|
The 2011 OASIS experiment was conducted on the New England inner shelf at a depth of about 12.5 meters (m), approximately 2 kilometers (km) south of Martha's Vineyard, Massachusetts (fig. 1). This is the location of the 12-m node (described below) of the MVCO, the site of two previous OASIS experiments in 2005 and 2007, and the ONR mine burial experiment in 2002. Tidal range at MVCO is about 2 m, tidal currents are predominantly east-west alongshore, and swell waves propagate mostly northward toward the shore. The bottom is characterized by sorted bedforms (also called rippled scour depressions) that are about 40 to 200 m wide and extend from depths of 4 to 18 m (Goff and others, 2005; Denny and others, 2009; Sherwood, 2011). These features are broad ribbons of fine sand with small ripples alternating with regions of coarse sand with larger ripples.

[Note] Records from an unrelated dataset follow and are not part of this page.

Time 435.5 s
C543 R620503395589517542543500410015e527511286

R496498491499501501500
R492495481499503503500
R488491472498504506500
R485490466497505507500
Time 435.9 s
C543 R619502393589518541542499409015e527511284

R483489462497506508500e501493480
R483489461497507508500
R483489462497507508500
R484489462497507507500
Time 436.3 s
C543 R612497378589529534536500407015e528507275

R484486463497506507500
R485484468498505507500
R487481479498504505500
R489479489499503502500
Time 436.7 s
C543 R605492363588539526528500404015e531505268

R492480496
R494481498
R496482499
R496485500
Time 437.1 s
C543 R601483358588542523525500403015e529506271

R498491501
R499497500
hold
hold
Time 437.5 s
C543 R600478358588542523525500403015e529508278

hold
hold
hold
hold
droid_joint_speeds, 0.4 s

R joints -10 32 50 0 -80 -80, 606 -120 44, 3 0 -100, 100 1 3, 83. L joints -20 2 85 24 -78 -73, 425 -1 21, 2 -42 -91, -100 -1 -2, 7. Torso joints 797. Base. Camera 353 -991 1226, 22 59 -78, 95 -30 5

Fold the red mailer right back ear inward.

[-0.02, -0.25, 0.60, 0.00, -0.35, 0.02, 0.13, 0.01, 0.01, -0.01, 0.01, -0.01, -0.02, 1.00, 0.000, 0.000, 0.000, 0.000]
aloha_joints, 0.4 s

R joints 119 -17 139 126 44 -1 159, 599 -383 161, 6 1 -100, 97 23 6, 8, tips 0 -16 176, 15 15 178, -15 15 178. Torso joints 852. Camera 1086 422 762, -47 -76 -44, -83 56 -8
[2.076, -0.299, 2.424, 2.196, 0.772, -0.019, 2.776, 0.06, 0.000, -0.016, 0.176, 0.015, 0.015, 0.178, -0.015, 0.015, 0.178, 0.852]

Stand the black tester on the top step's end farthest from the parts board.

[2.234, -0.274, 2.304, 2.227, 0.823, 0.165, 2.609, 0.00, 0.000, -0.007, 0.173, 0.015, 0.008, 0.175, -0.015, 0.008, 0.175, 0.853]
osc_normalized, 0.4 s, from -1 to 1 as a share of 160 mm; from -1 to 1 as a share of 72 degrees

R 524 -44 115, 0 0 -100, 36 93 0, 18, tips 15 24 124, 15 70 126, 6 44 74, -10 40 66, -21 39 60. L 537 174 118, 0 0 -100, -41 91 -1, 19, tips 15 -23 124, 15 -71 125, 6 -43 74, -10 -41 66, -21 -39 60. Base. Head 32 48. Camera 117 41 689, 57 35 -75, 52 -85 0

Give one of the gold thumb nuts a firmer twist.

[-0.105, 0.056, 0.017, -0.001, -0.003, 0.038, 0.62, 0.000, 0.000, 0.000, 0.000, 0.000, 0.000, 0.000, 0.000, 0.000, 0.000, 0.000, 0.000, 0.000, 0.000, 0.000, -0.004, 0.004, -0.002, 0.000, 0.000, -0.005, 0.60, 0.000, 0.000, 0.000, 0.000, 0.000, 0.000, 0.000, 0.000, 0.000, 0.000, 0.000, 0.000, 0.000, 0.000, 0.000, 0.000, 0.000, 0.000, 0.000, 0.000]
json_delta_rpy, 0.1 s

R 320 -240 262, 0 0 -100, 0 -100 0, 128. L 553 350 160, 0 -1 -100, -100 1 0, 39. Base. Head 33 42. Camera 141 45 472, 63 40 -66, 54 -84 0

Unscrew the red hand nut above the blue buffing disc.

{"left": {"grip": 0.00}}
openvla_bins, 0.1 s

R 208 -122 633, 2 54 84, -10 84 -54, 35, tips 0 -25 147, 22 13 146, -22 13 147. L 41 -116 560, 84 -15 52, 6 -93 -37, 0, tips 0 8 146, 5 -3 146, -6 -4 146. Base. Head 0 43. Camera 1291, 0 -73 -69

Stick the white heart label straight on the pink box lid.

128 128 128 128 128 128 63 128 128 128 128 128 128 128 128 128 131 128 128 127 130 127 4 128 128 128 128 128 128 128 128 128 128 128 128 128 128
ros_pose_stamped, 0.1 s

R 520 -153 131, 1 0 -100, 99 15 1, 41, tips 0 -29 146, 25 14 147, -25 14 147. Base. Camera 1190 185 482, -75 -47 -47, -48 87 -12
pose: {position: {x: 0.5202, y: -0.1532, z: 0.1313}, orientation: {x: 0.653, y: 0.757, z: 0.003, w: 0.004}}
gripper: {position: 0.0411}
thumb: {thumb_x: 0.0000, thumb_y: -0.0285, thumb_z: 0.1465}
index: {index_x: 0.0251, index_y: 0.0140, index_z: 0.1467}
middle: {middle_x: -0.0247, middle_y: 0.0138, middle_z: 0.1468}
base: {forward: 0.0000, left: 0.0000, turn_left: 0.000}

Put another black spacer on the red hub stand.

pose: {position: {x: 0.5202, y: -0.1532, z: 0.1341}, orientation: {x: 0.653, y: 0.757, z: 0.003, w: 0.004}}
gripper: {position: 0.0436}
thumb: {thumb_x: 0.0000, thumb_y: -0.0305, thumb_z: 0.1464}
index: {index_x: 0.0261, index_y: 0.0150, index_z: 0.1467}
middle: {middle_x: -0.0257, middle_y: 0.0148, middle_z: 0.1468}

The 12-m node is located in the middle of a fine patch, with mostly fine, well-sorted sand and less than 5 percent silt plus clay (median grain diameter 2.5-2.6 phi, standard deviation 0.78-1.1 phi). Patchy deposits of fine sediment were sometimes found near the 12-m node; in one of the two grab samples taken on the recovery cruise on October 23, 2011, the top 2 to 3 centimeters (cm) included soft, unconsolidated mud (more than 58 percent silt and clay) on top of cleaner, fine sand. Diver observations and sonar data from previous surveys indicated that the small-scale bottom topography included small anorbital ripples (with a height of about 0.008 m and wavelength of about 0.10 m). These ripples were superimposed on larger scale (wavelength of about 2 m) undulatory bedforms. In some multibeam surveys it appeared that the fine sand was eroded to provide windows into underlying coarser sand, particularly near features that created local scour (for example, the underwater node housing, mine-like objects deployed during the Mine Burial Experiments, and probably tripods; Traykovski and others, 2007).
The 12-m node was an underwater structure that provided subsea connections for Internet and power, and the site for long-term acoustic doppler profiler measurements. The connection was housed in a 2-m-tall structure accessible by divers. A post ( fig. 4A, strain pipe) was jetted into the seafloor a few meters south of the underwater housing; this was used to provide strain relief for temporary cables running from instruments (including the specially modified tripod with a moving arm deployed for this survey) to the underwater housing. In addition, two taut ground lines ran about 14 m from this post to two helical mooring anchors, one nearly due north of the node and one southwest of the node. The moorings attached to these anchors had taut subsurface floats tethered about 5 to 6 m above the bottom by elastic rodes. Above these floats, surface floats were attached to a slack line approximately 17 m long (fig 4B). Our tripod (USGS mooring 910) was deployed 3 to 5 m southwest (260 degrees (°) from magnetic north) of the southern anchor, beyond the watch circle of the subsurface floats but within the watch circle of the surface float. The moving arm pointed toward the southeast (143° from true north ±5°). After deployment, our cables led directly from the northern foot of our tripod to the strain-relief pipe, where excess cable was coiled, and from there to the underwater connector. A monopod with an Aquadopp profiler (USGS mooring 911) was deployed about 3 to 5 m southeast of our tripod.